While others might want to base their online experiences to a single platform, I believe in a variety of technologies. The Internet should be appreciated as the Inter-net, that means multiple computer technologies that are loosely coupled together. I like Discourse for its forum posts, but am yet unconvinced of it as a wiki technology or blog technology. For those latter uses, there are alternatives that are popular, with much larger development communities advancing features (and fixing bugs!)

It doesn’t seem my first post was understood. It was mostly just to promote the use of tags over categories. By favoring categories over tags we sort of get stuck in the assumption that all our threads will fit into perfectly distinct boxes. I wasn’t saying that ALL #systems-changes threads will be related/relevant to #systems-thinking threads. Only some. And even the answer “yes and no” leads me to the conclusion that sometimes a thread will deserve to be tagged with both. If using categories, that would be impossible.

For similar reasons, it feels like tags are also better suited to support the emergence you are pointing at with “sweeping in” new content. i.e. it is the tags we should let emerge, not categories. Though, maybe I’m missing something, because I won’t fully understand what you mean by “sweeping” in until I read what at your links.

This likely seems nit-picky, but I feel this is an important thing to get right. Even more confusing I think would be the use of BOTH categories and tags for the same sort of thing, maybe even having duplicate names showing up as both categories and tags.

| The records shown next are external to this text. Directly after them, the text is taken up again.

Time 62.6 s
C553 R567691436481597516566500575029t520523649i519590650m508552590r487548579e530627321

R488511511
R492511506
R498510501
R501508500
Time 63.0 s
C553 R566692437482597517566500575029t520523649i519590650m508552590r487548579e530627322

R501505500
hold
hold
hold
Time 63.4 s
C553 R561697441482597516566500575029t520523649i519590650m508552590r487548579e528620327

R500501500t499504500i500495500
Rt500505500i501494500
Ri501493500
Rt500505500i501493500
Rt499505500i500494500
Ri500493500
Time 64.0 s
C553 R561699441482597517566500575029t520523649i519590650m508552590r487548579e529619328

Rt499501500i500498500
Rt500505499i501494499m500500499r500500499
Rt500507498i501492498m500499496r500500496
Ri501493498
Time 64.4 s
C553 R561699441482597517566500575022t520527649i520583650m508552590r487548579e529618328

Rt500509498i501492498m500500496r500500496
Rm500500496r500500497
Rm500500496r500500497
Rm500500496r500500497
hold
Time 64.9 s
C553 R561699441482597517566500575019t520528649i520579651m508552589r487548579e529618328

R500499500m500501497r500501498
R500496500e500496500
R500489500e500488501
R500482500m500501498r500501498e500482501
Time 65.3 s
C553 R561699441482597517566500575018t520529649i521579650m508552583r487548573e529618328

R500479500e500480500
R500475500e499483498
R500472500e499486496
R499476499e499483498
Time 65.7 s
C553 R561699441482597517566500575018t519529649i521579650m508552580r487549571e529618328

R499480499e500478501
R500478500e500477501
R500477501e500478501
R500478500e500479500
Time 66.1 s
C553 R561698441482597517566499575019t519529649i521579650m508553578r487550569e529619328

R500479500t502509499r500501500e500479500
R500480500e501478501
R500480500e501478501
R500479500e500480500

And on the use of wikis and blogs… I’m definitely not saying that discourse is the best solution for either… But for some, it may be their first try at either. So why not just start writing content somewhere. A wiki page on here could always be moved somewhere more appropriate later.

If we eliminate categories, will people know to subscribe to specific tags before they exist?

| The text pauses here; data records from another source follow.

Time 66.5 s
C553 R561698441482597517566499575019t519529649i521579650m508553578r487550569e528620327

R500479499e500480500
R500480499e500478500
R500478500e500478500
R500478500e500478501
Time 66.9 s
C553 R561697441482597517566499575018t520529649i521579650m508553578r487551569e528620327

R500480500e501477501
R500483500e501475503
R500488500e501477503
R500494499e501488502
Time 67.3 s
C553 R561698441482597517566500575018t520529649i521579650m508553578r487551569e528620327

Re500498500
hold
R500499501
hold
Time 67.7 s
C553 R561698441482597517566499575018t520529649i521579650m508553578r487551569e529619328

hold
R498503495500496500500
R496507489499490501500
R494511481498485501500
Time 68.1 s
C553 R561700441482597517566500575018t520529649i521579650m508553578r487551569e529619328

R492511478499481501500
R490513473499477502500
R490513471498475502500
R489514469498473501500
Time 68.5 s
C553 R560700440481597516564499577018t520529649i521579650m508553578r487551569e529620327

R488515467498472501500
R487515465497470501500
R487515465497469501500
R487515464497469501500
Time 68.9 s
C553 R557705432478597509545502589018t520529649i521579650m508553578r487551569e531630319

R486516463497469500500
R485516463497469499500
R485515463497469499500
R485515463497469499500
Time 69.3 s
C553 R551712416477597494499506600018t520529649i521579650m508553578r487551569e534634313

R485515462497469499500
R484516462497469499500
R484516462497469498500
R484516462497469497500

In a personal story … I started blogging at daviding.com as both a personal and professional stream. One sister-in-law complained that she liked the photos, but didn’t appreciate the heavy academic stuff that I write. So, I ended focusing daviding.com on the personal, and moved professional content over to coevolving.com . They both have separate mailing lists.

Could I have just had my sister-in-law subscribe to one category? Maybe not, because she really didn’t want to read the professional content, and going to the web site exposes that.

We might compare to other online conversation boards. Reddit has multiple communities under the one domain. For someone coming onto the board for the first time, the variety could be hard for them to absorb.

People have traditionally thought in categories, i.e. hierarchies. Every personal computer has directories (or folders), and sub-directories (subfolders). Yet people like Google search, because they don’t have to remember the path to navigate from a top level down (e.g. like the original Yahoo).

The reason for tags is that, opposed to orienting towards full-text search, we can add hashtags so that not all words are equally important. However, search without hierarchy generally requires the individual to have the skill to know what to look for. As an example, if everything was tagged with (e.g. #systems-thinking), can we actually discern what is or what is not (i.e. do we need #not-systems-thinking).

You’re welcome to offer the affordance. However, moving a wiki page is not as simple as a single page. Would you port over the history of changes, as well?